McNamara of the landlords association agrees with that take on the rules. “Those who substantially refurbish properties would not be subject to the rent cap as they would have changed the value of the property,” he says.

But what exactly constitutes substantial refurbishment “will really be decided by an adjudicator or a tribunal”, he says.

Elliot of Threshold, meanwhile, says that substantial refurbishment is not enough to exempt a property from the rent-increase cap. Only those who “substantially change the nature of the property” can escape the 4 percent cap, he says.

“Some landlords seem to be trying to conflate substantial refurbishment with substantially changing the nature of their property,” he says.

It’s impossible to know the exact difference is between the two, however; there are no definitions of “substantial refurbishment” or “substantially changing the nature” of a property in the act, he says. So it is up the Residential Tenancies Board (RTB) to decide where the line is.

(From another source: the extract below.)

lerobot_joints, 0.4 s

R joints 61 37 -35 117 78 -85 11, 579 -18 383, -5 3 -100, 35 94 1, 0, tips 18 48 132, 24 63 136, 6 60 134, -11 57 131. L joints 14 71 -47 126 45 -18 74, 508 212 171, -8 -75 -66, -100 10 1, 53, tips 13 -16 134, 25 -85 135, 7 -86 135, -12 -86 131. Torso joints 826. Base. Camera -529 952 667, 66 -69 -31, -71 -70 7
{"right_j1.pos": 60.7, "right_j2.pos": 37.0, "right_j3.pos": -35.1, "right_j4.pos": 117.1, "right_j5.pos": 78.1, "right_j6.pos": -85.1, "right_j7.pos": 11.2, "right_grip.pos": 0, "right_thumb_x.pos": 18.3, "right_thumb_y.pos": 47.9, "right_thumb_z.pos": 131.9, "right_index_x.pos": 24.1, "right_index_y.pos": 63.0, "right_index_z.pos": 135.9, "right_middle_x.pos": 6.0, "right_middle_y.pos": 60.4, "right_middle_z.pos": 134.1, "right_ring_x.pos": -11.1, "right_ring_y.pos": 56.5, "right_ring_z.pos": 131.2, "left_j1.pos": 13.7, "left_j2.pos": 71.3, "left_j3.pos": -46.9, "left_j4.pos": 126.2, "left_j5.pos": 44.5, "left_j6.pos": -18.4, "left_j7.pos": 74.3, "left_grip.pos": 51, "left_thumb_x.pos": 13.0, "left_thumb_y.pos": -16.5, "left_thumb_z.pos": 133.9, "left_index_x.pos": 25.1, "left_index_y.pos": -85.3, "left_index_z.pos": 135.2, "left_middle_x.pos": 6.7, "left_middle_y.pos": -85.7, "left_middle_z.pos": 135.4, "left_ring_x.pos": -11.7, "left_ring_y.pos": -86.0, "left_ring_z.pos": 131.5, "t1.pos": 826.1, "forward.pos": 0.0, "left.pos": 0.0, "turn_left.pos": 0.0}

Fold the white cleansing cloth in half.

But Elliot says that “substantially changing the nature of something implies that you are changing it in a very fundamental fashion”.

Evictions on the grounds of refurbishment have likely increased since the rent cap was introduced last December, Elliot said.

The rationale for allowing landlords to evict tenants to refurbish is to improve the stock over time, he says. “It is to allow them to modernise, but it’s open to abuse in a big way.”